Five spice powder is a spice mix found in Chinese cooking that it includes all 5 flavors found in Chinese cuisine: sweet, sour, bitter, pungent, and salty. You can make your own by combining equal parts whole Sichuan (or other) peppercorn, cinnamon sticks, cloves, fennel seed, and star anise. After toasting the spices lightly, grind in a mortar or with a coffee or spice grinder. If you’re in a hurry or don’t want to mess with that, five-spice is also available pre-mixed in Asian markets and in some conventional groceries – try the Asian section first, then the baking/spice aisle.

brine – count on 1 pt (2 c) per lb of ribs

  • 1 c water
  • 1 c peach nectar
  • 1 tsp five spice powder
  • 1 T sugar, preferably brown or raw cane
  • 2 T kosher salt


  • beef shortribs or pork ribs (spareribs, back ribs, or country style) – count on about 1 lb per person


  1. Combine the brine ingredients in a glass baking dish large enough to hold the ribs in one layer, stirring until the crystals are completely dissolved.
  2. Add the ribs to the brine – the liquid should just cover the meat.
  3. Refrigerate for 3-8 h, then remove the ribs from the brine and pat dry.
  4. Preheat the oven to 275F.
  5. Place the ribs on a roasting rack in a pan, and roast until very tender. For pork ribs, this can take as little as 1.5 h; for beef ribs, count on at least 2.5-3 h. Test for doneness: the meat should be sliding off the bones and easily pierced with a knife or skewer. If the meat begins to brown too much, cover with foil and reduce the temperature to 250F.

Technique: Braise

In a traditional French braise, the item to be cooked is seared in a pan on the stove, liquid is added, and there usually follows a very long simmer, either on the stovetop or in the oven. In Chinese cooking, braises are usually much briefer, but the basic concept is the same:

  1. Start by stirfrying the item quickly on high heat to coat it with oil. The food may get a few brown spots from the hot wok, but the point is NOT to caramelize the entire outside of it.
  2. Add the liquid and seasonings, and bring to a boil.
  3. Reduce to a simmer, cover slightly, and cook just until desired doneness is reached.
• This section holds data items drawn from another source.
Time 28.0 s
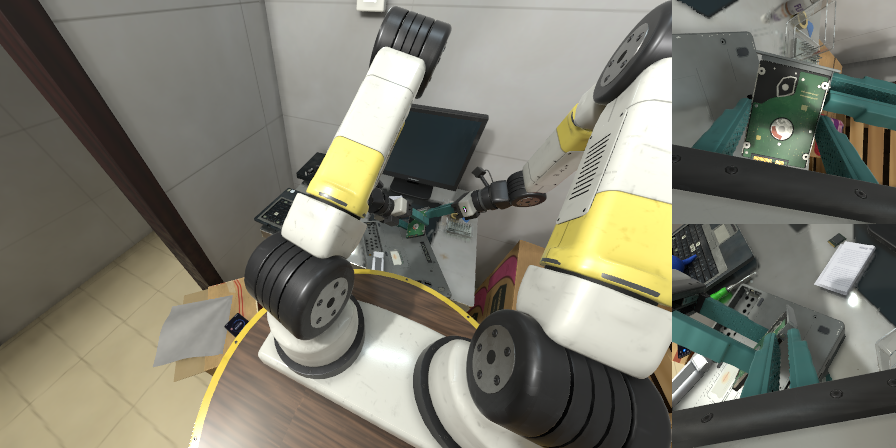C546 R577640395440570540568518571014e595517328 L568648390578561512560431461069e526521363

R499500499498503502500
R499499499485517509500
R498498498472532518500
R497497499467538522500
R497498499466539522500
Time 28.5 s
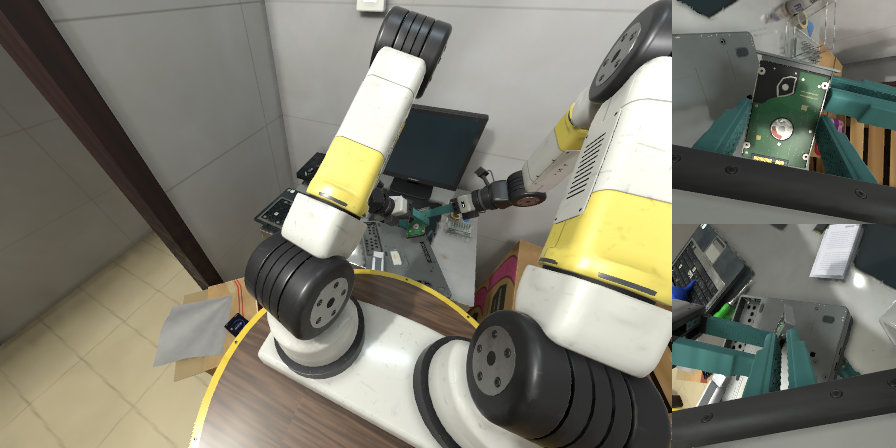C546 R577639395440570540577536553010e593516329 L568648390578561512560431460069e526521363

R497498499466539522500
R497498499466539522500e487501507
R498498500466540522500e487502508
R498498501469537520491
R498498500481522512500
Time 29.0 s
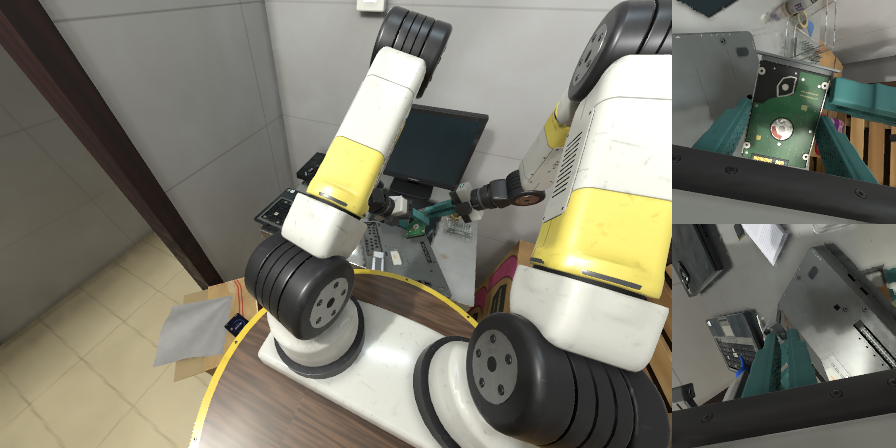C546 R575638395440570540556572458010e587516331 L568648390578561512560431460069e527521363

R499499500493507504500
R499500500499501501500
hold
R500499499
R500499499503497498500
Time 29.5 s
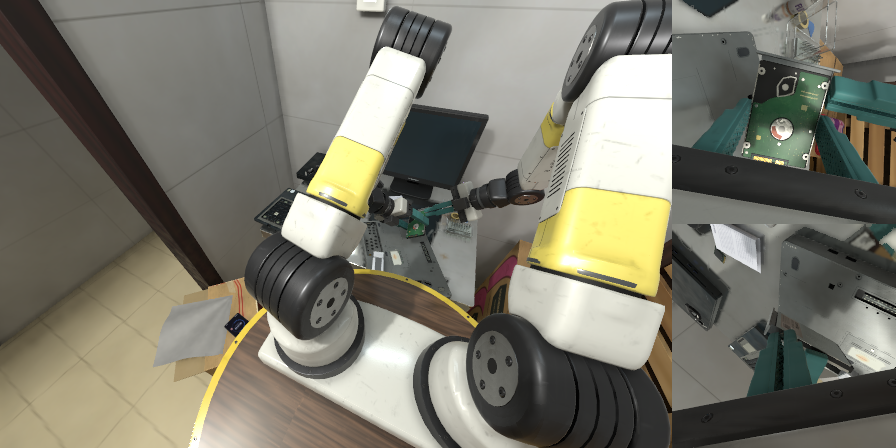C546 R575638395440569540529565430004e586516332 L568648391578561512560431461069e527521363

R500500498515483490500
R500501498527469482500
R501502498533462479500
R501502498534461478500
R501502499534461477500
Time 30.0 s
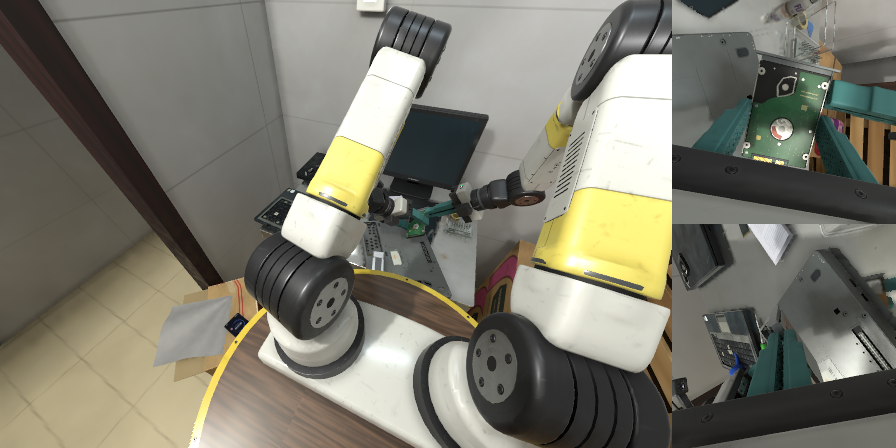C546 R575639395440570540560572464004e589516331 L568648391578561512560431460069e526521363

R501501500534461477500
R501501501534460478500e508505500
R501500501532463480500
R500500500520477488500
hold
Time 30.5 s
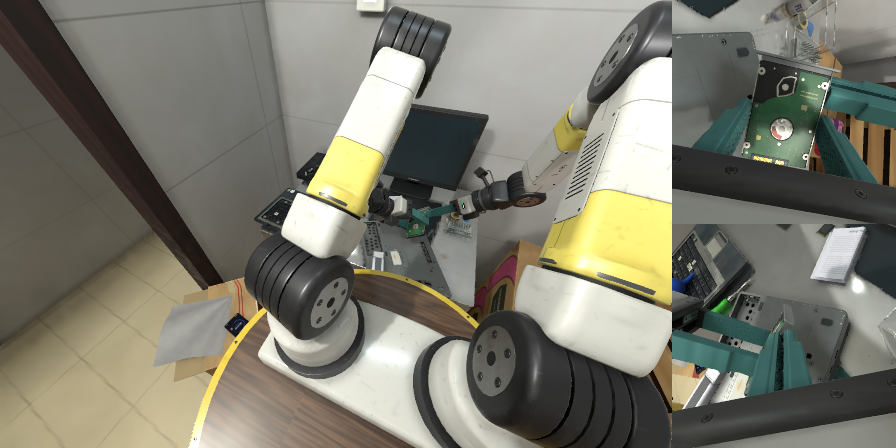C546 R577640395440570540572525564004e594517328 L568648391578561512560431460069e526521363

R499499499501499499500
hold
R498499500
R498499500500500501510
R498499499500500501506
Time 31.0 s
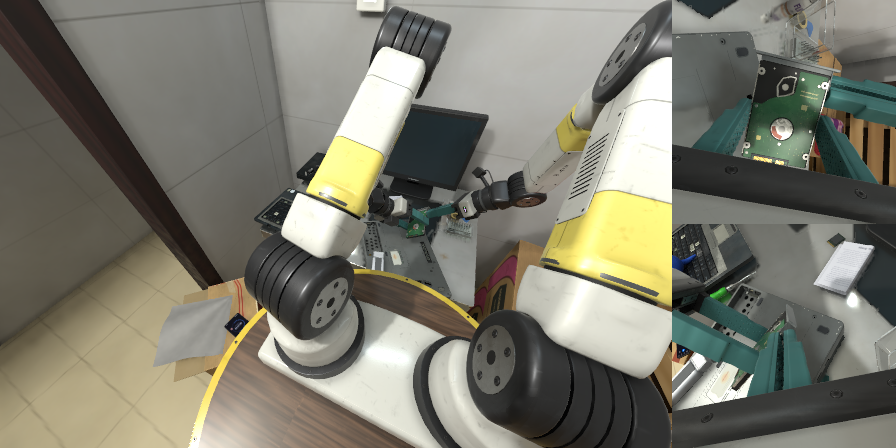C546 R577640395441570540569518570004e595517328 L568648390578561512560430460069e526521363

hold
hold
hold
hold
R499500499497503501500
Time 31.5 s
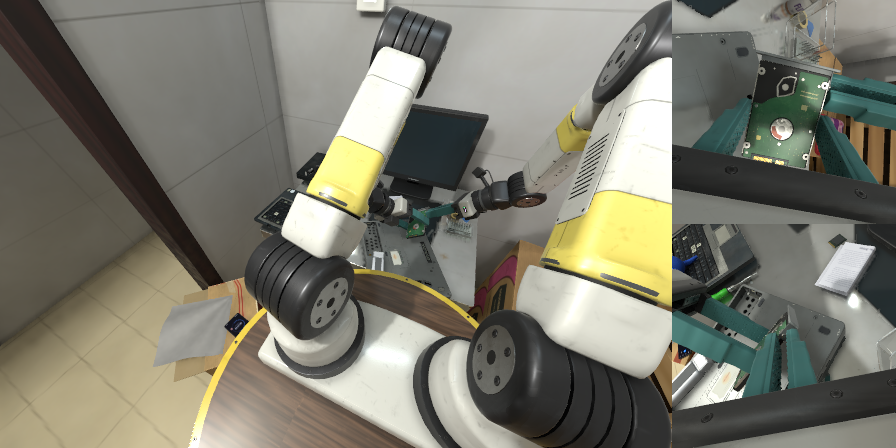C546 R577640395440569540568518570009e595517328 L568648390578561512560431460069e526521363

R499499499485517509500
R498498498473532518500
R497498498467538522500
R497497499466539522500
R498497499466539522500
This method can be used for almost any vegetable – the cuts vary as do the cooking times. (For a very detailed list of vegetables that can be cooked this way, check out Gloria Bley Miller’s Thousand Recipe Chinese Cookbook.)

If you are trying to eat more vegetables and cut the fat in your diet, this is a great way to do it, as the amount of oil needed is minimal. You can vary the liquid and seasonings used according to you taste: the most common liquid is water, broth, or stock; seasonings can include salt, sugar, soy sauce, pepper, herbs. If you want to include some ginger (helps with digestion!), “explode until fragrant” a few peeled slices in the oil before you add the food to be cooked.

Technique: Blanch & Shock

Sounds a bit too much like shock and awe, but this is a method used to precook items (usually vegetables, with the exception of starchy ones, like potatoes) that would not cook through in a quick stirfry, or for when you want to prepare something ahead and quickly finish the cooking later. It’s also a great way to set that bright green color for vegetables you want to serve not-quite-raw (broccoli, asparagus, green beans…).

Blanch – cook slightly (NOT until cooked through) in boiling water.

Shock – immediately plunge just-blanched vegetables into ice water: this halts the cooking process and sets the color. As soon as the vegetable is cold, drain and let dry, or you will end up with soggy veggies and a huge splattering if you are using them for stirfry.

“Explode until fragrant”

This is a quick method for flavoring a stirfry or braised dish. In Mandarin, the word is baoxiang, which literally means “explode until fragrant.” The explosion refers to the high heat and instant sizzle when the ingredient hits the wok.

Used with seasonings such as fresh ginger root, scallions, and garlic, it quickly flavors the oil that is used to cook the main ingredient.


  1. Heat the wok over high, then add the oil.
  2. Add the seasoning (ginger, scallion, garlic…) and stirfry QUICKLY just until the fragrance is released. Do not allow the seasoning to brown or you will have an unpleasant bitter taste, particularly with garlic.
  3. Before the seasoning has time to brown, add the ingredient to be stirfried – this will cool the wok down sufficiently to stop the seasoning’s cooking process.